INSAN.NEWS II Pangkep – 30 Agustus – 2025 – Apa yang sesungguhnya terbakar ketika kantor-kantor DPRD di sejumlah daerah dilalap api? Gedung, tentu saja. Tetapi yang lebih parah:
“Demokrasi kita yang sudah lama busuk. Api massa hanya menyambar tembok, sementara api pengkhianatan politik telah lama menyambar nurani para wakil rakyat”.
Mari kita bicara jujur. DPRD di banyak daerah bukan lagi rumah rakyat, melainkan kantor cabang partai politik. Mereka yang duduk di kursi empuk itu lebih sibuk melayani garis partai, menjaga kepentingan eksekutif, atau mengurus proyek bersama pengusaha, daripada mendengarkan suara konstituennya. Representasi berubah jadi transaksi. Demokrasi direduksi jadi kalkulator uang dan kursi.
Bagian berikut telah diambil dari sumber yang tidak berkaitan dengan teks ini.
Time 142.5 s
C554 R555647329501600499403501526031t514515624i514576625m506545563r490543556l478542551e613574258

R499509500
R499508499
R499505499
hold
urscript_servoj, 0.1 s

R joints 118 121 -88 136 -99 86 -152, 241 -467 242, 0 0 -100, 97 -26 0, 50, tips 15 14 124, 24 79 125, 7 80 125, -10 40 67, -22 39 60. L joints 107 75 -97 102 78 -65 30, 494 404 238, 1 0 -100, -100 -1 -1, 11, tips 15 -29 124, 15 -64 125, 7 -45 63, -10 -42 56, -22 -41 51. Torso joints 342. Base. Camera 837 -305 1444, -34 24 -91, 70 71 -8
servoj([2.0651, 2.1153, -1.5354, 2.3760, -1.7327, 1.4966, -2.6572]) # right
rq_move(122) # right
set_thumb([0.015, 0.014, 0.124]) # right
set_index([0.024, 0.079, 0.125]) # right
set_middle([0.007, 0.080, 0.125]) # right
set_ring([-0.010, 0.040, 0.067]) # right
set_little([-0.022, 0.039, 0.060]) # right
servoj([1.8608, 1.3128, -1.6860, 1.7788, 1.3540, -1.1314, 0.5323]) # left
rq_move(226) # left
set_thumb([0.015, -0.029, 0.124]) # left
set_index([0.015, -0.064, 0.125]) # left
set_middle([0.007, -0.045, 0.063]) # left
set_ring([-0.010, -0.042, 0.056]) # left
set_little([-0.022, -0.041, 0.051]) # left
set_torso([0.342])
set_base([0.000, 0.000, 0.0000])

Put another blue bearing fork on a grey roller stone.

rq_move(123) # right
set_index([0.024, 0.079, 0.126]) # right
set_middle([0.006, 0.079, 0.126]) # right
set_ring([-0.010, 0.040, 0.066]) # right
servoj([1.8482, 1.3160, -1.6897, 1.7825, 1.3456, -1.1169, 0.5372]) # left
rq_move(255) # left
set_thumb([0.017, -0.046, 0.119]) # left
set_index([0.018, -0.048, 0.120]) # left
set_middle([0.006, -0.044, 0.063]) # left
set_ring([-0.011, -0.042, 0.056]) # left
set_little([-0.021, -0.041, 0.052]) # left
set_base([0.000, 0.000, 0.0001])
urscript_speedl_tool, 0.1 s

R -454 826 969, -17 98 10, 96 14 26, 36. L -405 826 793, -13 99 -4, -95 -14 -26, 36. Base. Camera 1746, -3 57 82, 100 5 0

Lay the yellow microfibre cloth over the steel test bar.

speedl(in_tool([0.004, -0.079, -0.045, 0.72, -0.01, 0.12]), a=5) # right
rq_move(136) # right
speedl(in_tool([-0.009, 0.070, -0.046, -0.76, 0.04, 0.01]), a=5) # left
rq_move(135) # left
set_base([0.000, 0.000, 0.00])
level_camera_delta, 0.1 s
Jadi, jangan salahkan rakyat bila frustrasi meledak. Jangan pura-pura kaget ketika amarah menjelma api. Sebab suara rakyat sudah lama dipendam, dipotong, dipelintir, dan dibungkam. Yang tersisa hanyalah bara, menunggu kesempatan untuk meledak.
Tetapi mari tegaskan:
“Membakar gedung DPRD tidak akan membakar oligarki yang berakar di tubuh politik kita”. Justru, aksi anarkis memberi bahan bakar baru bagi elite untuk menutup ruang aspirasi dengan dalih keamanan. Negara kembali punya alasan untuk mengerahkan represi, sementara tuntutan substantif rakyat terkubur di balik berita “kantor terbakar”.
Masalah kita bukan pada amarah rakyat, melainkan pada kebusukan sistem politik. Partai-partai gagal menjalankan fungsi representasi. DPRD dipenuhi politisi yang lahir bukan dari rahim rakyat, melainkan dari rahim modal. Kursi dewan dibeli, bukan diperjuangkan. Tidak heran jika kebijakan publik lebih akrab dengan kepentingan pengusaha tambang, kontraktor, dan investor, daripada dengan petani yang kehilangan tanah atau buruh yang gajinya dirampas murah.
Di sinilah krisis paling gawat:
“Rakyat kehilangan kepercayaan, sementara elite kehilangan rasa malu. Demokrasi berubah jadi panggung oligarki, rakyat hanya figuran lima tahunan di bilik suara”.
Api memang bisa melalap gedung DPRD, tapi bukan itu yang harus dibakar. Yang harus kita bakar adalah kesadaran kolektif bahwa sistem politik yang dikuasai oligarki ini hanya bisa diubah lewat kekuatan rakyat yang terorganisir, disiplin, dan cerdas. Bukan dengan amarah sesaat, melainkan dengan strategi yang membuat elite tidak bisa tidur nyenyak.
Kalau DPRD terus tuli, rakyat punya hak mengetuk pintu lebih keras. Tetapi ketukan itu harus berupa tekanan politik yang sistematis, aksi damai yang tidak bisa dipadamkan, dan gerakan moral yang lebih membakar daripada api bensin.
Demokrasi tidak akan diselamatkan dengan membakar gedung. Demokrasi hanya akan hidup kembali bila rakyat berani membakar kesadaran: bahwa kedaulatan sejati bukan di kursi dewan, melainkan di tangan rakyat sendiri.